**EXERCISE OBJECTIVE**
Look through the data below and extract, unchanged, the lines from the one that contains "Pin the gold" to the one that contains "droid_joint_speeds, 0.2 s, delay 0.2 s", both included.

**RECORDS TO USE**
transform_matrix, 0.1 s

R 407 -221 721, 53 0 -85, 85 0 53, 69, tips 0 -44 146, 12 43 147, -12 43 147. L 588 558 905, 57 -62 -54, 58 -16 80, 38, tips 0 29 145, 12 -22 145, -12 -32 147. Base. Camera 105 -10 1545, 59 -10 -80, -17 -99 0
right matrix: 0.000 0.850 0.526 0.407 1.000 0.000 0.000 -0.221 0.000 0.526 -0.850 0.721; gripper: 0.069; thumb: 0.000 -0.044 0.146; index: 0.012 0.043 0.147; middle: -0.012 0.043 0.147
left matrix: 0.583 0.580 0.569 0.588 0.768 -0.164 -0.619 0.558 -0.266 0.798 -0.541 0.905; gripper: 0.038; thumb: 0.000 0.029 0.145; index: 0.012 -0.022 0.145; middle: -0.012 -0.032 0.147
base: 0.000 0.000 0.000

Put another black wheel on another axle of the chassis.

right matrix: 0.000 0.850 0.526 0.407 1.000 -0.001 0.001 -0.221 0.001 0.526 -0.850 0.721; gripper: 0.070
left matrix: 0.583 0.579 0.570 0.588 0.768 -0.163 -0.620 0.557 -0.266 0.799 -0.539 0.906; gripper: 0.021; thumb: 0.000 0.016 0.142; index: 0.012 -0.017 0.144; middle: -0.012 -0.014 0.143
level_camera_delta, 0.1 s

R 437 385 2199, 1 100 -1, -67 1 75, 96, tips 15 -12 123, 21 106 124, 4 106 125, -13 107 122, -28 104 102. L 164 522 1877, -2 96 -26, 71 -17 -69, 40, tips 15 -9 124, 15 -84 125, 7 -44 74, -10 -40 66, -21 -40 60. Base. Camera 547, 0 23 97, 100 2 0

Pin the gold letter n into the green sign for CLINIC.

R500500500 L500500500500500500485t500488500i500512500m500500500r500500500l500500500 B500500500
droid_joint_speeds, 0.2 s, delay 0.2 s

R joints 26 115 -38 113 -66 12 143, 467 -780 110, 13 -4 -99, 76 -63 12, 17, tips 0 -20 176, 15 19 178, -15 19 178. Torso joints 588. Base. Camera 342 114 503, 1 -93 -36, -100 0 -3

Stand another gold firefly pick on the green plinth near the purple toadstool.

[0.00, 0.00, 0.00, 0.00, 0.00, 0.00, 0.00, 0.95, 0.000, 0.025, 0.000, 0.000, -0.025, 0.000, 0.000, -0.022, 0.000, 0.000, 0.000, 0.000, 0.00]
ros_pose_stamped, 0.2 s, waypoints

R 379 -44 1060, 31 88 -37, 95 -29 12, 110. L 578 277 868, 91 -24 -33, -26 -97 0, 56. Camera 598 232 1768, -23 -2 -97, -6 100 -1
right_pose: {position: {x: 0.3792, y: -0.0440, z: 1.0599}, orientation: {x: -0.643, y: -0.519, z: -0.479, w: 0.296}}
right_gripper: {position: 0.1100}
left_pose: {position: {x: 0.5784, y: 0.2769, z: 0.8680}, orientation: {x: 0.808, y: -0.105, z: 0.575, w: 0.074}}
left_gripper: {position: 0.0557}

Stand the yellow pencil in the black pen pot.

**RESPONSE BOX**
Pin the gold letter n into the green sign for CLINIC.

R500500500 L500500500500500500485t500488500i500512500m500500500r500500500l500500500 B500500500
droid_joint_speeds, 0.2 s, delay 0.2 s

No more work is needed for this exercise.